How to Apply String Vector to Logical Vector - r

I would like to replace any instances of TRUE in a logical vector with the corresponding elements of a same-lengthed string vector.
For example, I would like to combine:
my_logical <- c(TRUE, FALSE, TRUE)
my_string <- c("A", "B", "C")
to produce:
c("A", "", "C")
I know that:
my_string[my_logical]
gives:
"A" "C"
but can't seem to figure out how to return a same-lengthed vector. My first thought was to simply multiply the vectors together, but that raises the error "non-numeric argument to binary operator."

Another option with replace
replace(my_string, !my_logical, "")
#[1] "A" "" "C"

What about:
my_logical <- c(TRUE, FALSE, TRUE)
my_string <- c("A", "B", "C")
my_replace <- ifelse(my_logical==TRUE,my_string,'')
my_replace
[1] "A" "" "C"
Edit, thanks #www:
ifelse(my_logical, my_string, "")

Maybe:
my_string[ !my_logical ] <- ""
my_string
# [1] "A" "" "C"
Of course this overwrites existing object.

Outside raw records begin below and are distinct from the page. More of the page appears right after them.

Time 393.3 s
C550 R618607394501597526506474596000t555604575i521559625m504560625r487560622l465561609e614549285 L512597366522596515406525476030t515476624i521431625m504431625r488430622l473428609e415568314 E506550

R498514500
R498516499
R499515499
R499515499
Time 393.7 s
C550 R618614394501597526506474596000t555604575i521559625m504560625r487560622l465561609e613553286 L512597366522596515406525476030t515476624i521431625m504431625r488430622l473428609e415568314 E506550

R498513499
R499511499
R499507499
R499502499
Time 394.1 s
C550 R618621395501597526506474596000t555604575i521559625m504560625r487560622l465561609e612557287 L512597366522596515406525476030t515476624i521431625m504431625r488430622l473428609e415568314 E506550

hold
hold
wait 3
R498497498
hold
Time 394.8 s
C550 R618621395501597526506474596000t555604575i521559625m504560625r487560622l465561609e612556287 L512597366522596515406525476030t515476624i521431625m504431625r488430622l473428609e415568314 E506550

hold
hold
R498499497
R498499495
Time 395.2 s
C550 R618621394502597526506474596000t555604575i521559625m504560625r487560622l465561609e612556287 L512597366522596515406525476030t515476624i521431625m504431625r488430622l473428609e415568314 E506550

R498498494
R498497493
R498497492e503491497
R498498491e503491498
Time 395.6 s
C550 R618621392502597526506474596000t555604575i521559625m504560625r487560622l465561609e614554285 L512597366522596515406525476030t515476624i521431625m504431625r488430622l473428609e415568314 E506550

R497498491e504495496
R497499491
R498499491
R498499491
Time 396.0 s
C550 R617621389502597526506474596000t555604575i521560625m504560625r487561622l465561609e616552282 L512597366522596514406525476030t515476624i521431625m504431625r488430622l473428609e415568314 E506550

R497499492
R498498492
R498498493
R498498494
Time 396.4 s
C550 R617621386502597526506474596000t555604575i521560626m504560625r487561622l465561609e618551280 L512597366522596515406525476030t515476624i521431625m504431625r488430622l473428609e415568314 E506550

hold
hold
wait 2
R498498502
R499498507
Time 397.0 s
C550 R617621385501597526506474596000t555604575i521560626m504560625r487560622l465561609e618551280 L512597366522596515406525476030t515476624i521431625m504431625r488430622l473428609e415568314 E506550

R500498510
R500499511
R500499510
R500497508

Use ifelse to add NA when my_logical equals FALSE (TRUE otherwise). Use this to subset.
new <- my_string[ifelse(!my_logical, NA, T)]
new
[1] "A" NA "C"
If you want "" over NA do this next.
new[is.na(new)] <- ""
[1] "A" "" "C"

Related

Match all elements of a pattern with a vector and in the same order

I created a function yes.seq that takes two arguments, a pattern pat and data dat. The function looks for the presence of a pattern in the data and in the same sequence
for example
dat <- letters[1:10]
dat
[1] "a" "b" "c" "d" "e" "f" "g" "h" "i" "j"
pat <- c('a',"c","g")
yes.seq(pat = pat,dat = dat)
# [1] TRUE
because this sequence is in the pattern and in the same order
"a" "b" "c" "d" "e" "f" "g" "h" "i" "j"
If, for example, 'dat' is reversed, then we get FALSE:
yes.seq(pat = pat, dat = rev(dat))
# [1] FALSE
Here is my function
yes.seq <- function(pat , dat){
lv <- rep(F,length(pat))
k <- 1
for(i in 1:length(dat)){
if(dat[i] == pat[k])
{
lv[k] <- TRUE
k <- k+1
}
if(k==length(pat)+1) break
}
return( all(lv) )
}
Are there any more efficient solutions, this function is too slow for me
We could paste them and use either grepl
grepl(paste(pat, collapse=".*"), paste(dat, collapse=""))
#[1] TRUE
or str_detect
library(stringr)
str_detect(paste(dat, collapse=""), paste(pat, collapse=".*"))
#[1] TRUE
Another option:
yes.seq <- function(pat, dat) {
all(pat %in% dat) && all(diff(na.omit(match(pat, dat))) > 0)
}
yes.seq(pat, dat)
# [1] TRUE
yes.seq(c(pat, "ZZ"), dat)
# [1] FALSE
yes.seq(pat, rev(dat))
# [1] FALSE
Here is another base R option
yes.seq <- function(pat,dat) identical(order(match(pat, dat)), seq_along(pat))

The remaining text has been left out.